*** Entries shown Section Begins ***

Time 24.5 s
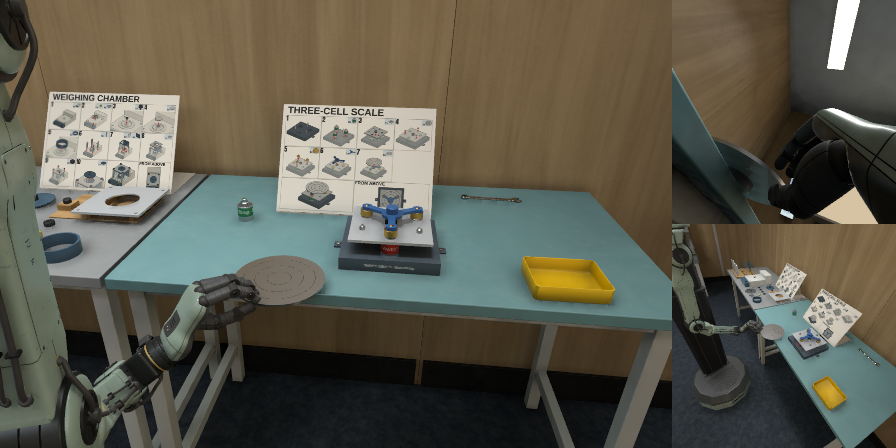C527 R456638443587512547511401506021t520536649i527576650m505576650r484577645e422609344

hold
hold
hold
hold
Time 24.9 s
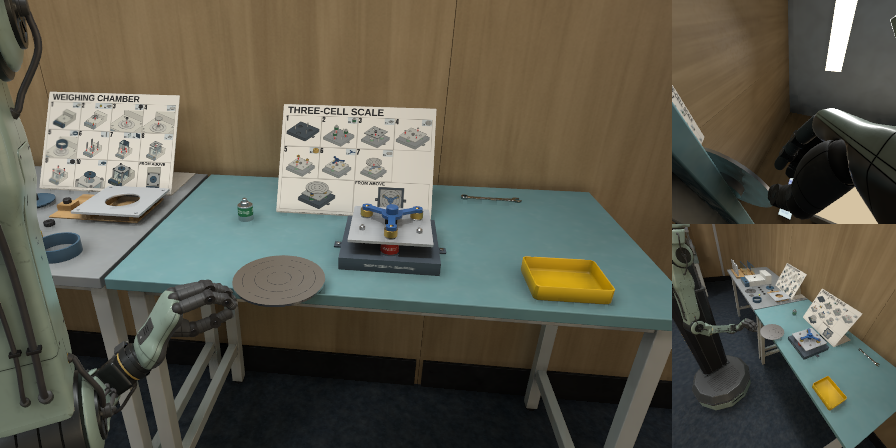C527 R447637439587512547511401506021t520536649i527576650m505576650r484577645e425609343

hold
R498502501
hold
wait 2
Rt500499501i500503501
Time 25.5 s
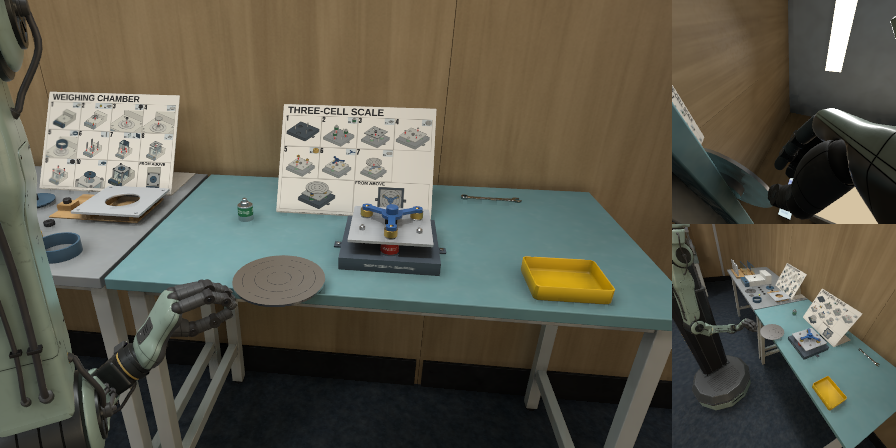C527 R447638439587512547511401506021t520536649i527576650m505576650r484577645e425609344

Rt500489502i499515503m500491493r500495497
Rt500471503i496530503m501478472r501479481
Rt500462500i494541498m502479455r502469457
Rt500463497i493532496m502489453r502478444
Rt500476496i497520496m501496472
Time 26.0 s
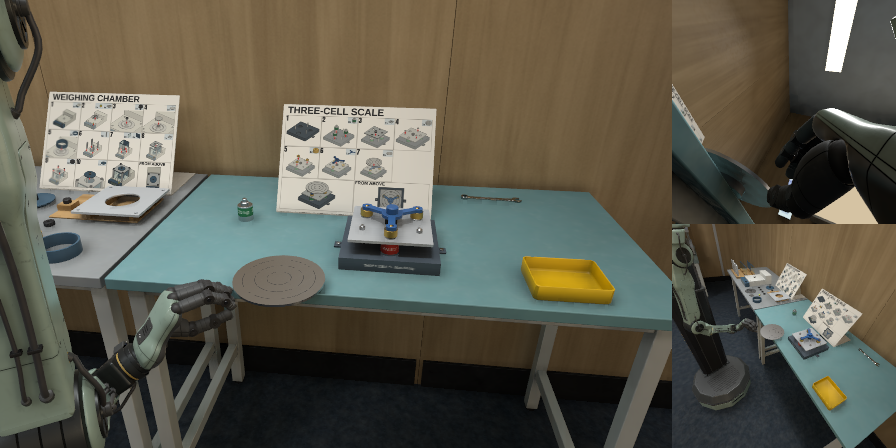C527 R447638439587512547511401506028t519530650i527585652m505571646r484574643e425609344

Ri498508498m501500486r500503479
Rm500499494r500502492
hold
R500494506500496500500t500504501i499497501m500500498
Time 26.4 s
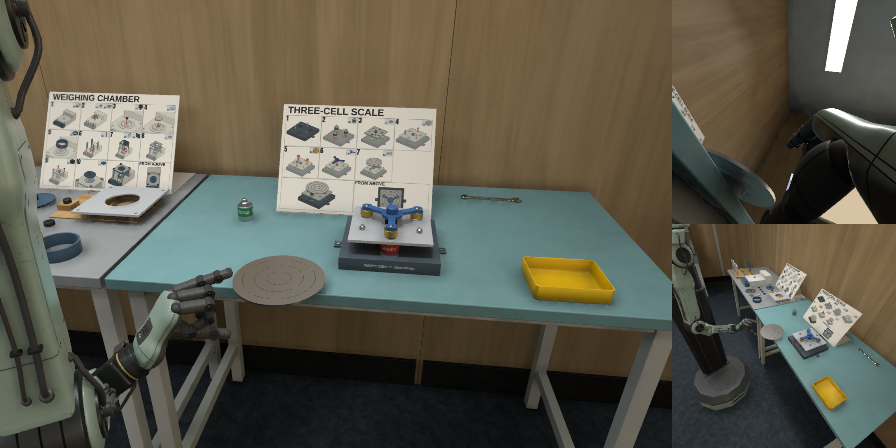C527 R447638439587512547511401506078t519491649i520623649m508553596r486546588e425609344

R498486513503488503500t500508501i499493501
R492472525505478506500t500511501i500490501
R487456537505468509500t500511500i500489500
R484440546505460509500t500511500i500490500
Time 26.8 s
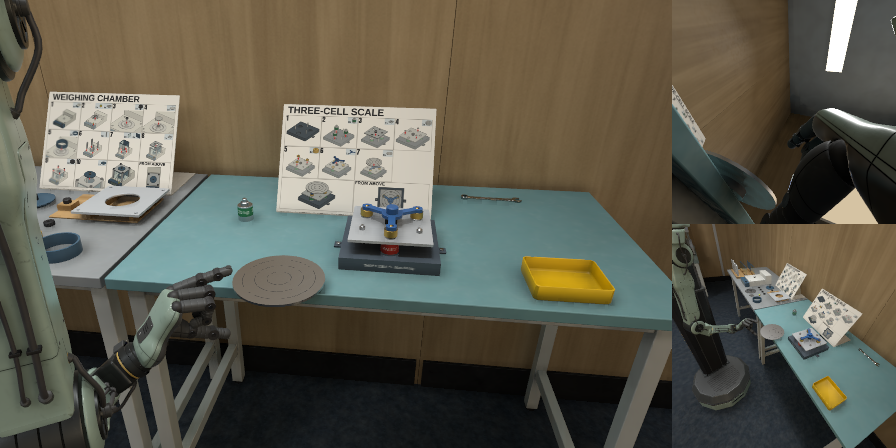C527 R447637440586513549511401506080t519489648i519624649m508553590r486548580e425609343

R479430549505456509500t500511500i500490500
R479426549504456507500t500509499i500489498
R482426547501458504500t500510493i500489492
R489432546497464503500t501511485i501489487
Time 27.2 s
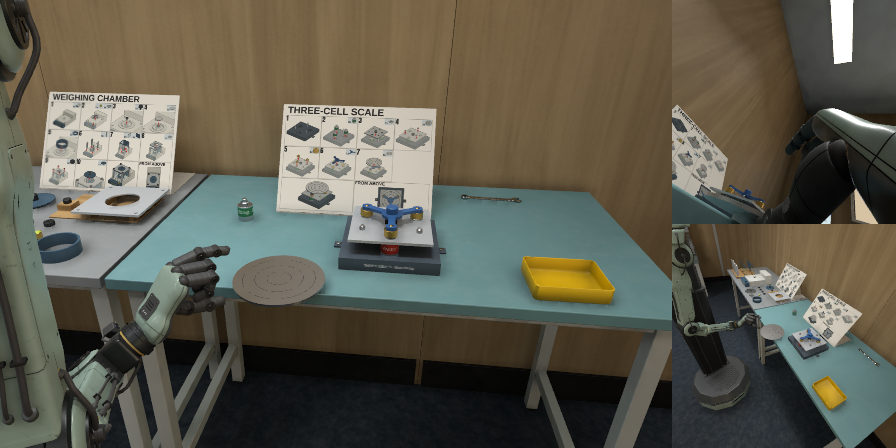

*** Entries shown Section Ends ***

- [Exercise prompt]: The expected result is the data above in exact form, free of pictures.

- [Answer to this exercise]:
Time 24.5 s
C527 R456638443587512547511401506021t520536649i527576650m505576650r484577645e422609344

hold
hold
hold
hold
Time 24.9 s
C527 R447637439587512547511401506021t520536649i527576650m505576650r484577645e425609343

hold
R498502501
hold
wait 2
Rt500499501i500503501
Time 25.5 s
C527 R447638439587512547511401506021t520536649i527576650m505576650r484577645e425609344

Rt500489502i499515503m500491493r500495497
Rt500471503i496530503m501478472r501479481
Rt500462500i494541498m502479455r502469457
Rt500463497i493532496m502489453r502478444
Rt500476496i497520496m501496472
Time 26.0 s
C527 R447638439587512547511401506028t519530650i527585652m505571646r484574643e425609344

Ri498508498m501500486r500503479
Rm500499494r500502492
hold
R500494506500496500500t500504501i499497501m500500498
Time 26.4 s
C527 R447638439587512547511401506078t519491649i520623649m508553596r486546588e425609344

R498486513503488503500t500508501i499493501
R492472525505478506500t500511501i500490501
R487456537505468509500t500511500i500489500
R484440546505460509500t500511500i500490500
Time 26.8 s
C527 R447637440586513549511401506080t519489648i519624649m508553590r486548580e425609343

R479430549505456509500t500511500i500490500
R479426549504456507500t500509499i500489498
R482426547501458504500t500510493i500489492
R489432546497464503500t501511485i501489487
Time 27.2 s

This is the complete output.